Eris looked at him for a long time. "Do you?"
"Yes!"
"Then follow the crack."
"What crack?"
She pointed behind him.
Kael turned.
And there it was — a hairline fracture in the void, glowing faintly red. Like a crack in a dam about to burst.
"You must go through," Eris said. "But you'll leave something behind."
"What do you mean?"
She looked down. "Every jump costs you. A memory, a feeling, a name. It's how the loop feeds."
Kael stepped toward the crack. "I'll pay it. I need to find Maya. I need to end this."
Eris hesitated. "When you walk through… you'll forget something."
"What will I forget?"
She didn't answer.
Just pointed.
Kael swallowed hard.
His hands trembled as he reached for the crack.
It pulsed under his touch.
The world tilted.
And then—
Light exploded around him.
He fell—
—through the ceiling of a vast hall made of glass and bone.
He hit the ground hard.
People gasped.
A booming voice shouted, "INTRUDER!"
Kael sat up, dazed.
He was in a courtroom like nothing he'd seen before.
Spirals of time ran along the walls. Judges made of starlight and data leaned forward from above.
On the center pedestal stood Echo, the silver-eyed manipulator who had tricked Kael back in Chapter 6.
Echo smirked. "Welcome, loopwalker. You've arrived just in time… for your sentencing."
Kael tried to stand, but heavy metal clamps snapped around his wrists and ankles.
A figure in robes stepped forward. He had no face—just a swirling void for a head.
"I am Verin, Warden of the Final Trial."
Kael's voice shook. "What am I on trial for?"
"Time treason," Verin replied. "Loop disruption.

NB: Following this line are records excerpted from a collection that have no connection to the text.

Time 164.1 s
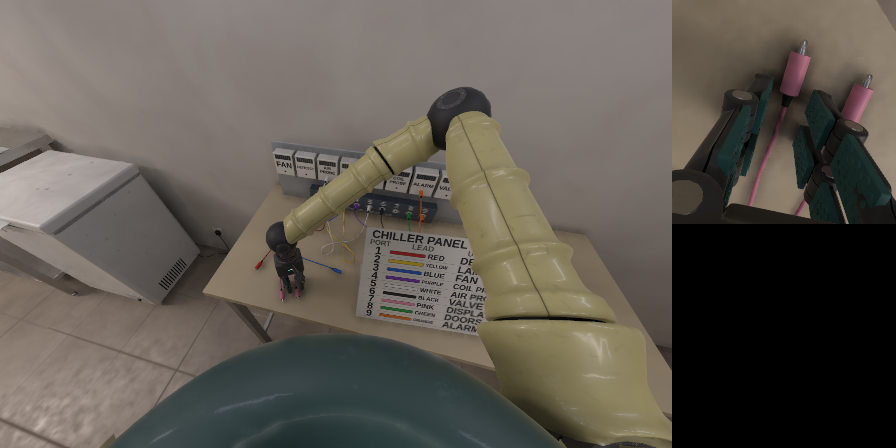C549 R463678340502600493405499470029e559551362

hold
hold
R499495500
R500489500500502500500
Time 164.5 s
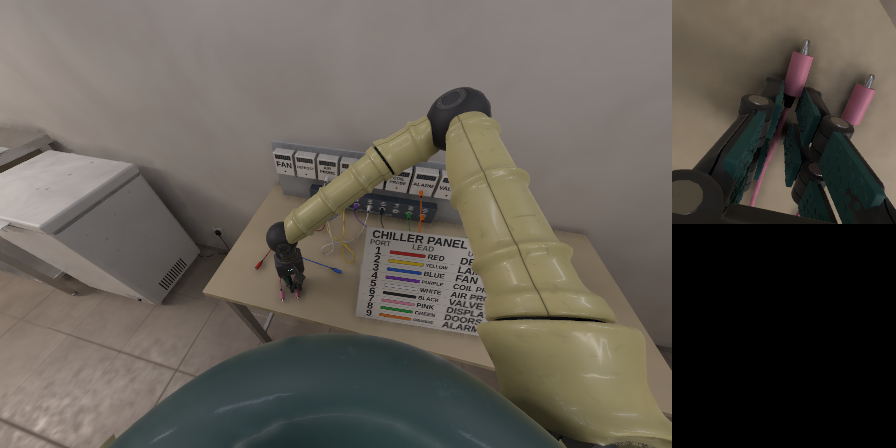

Emotional anchoring. Unauthorized identity splicing."
Kael's breath caught. "This is insane."
Echo chuckled. "Tell that to the other versions of you who already confessed."
From the gallery above, dozens of Kaels looked down.
Some crying.
Some yelling.
One grinning like he wanted to die.
Kael gasped.
Verin raised his hand. "Let the trial begin."
The room darkened.
A spotlight hit Kael.
A voice asked, "Why did you choose to remember Maya?"
Kael blinked. "What kind of question is that?"
"Answer," Verin said.
"Because she's real!" Kael shouted. "Because she made me human!"
"That is… unfortunate," Verin said. "Emotion is the first infection."
Kael tried to fight, but his memories were starting to slip.
He could feel it—his mom's face, her voice, even his own name—all trembling at the edge of forgetting.
Echo leaned in. "You shouldn't have come here, Kael. This isn't a place of justice. It's a correction chamber."
The shackles tightened.
The lights dimmed further.
A black needle descended from the ceiling — aimed straight at Kael's head.
He screamed.
And just before it touched him—
A voice exploded in the chamber:
"LET HIM GO!"
The walls shattered.
Lightning ripped across the sky.
Maya burst through the timeglass wall, fire in her eyes and a stolen loop-blade in her hand.
"I remember him," she said. "And you're not taking him."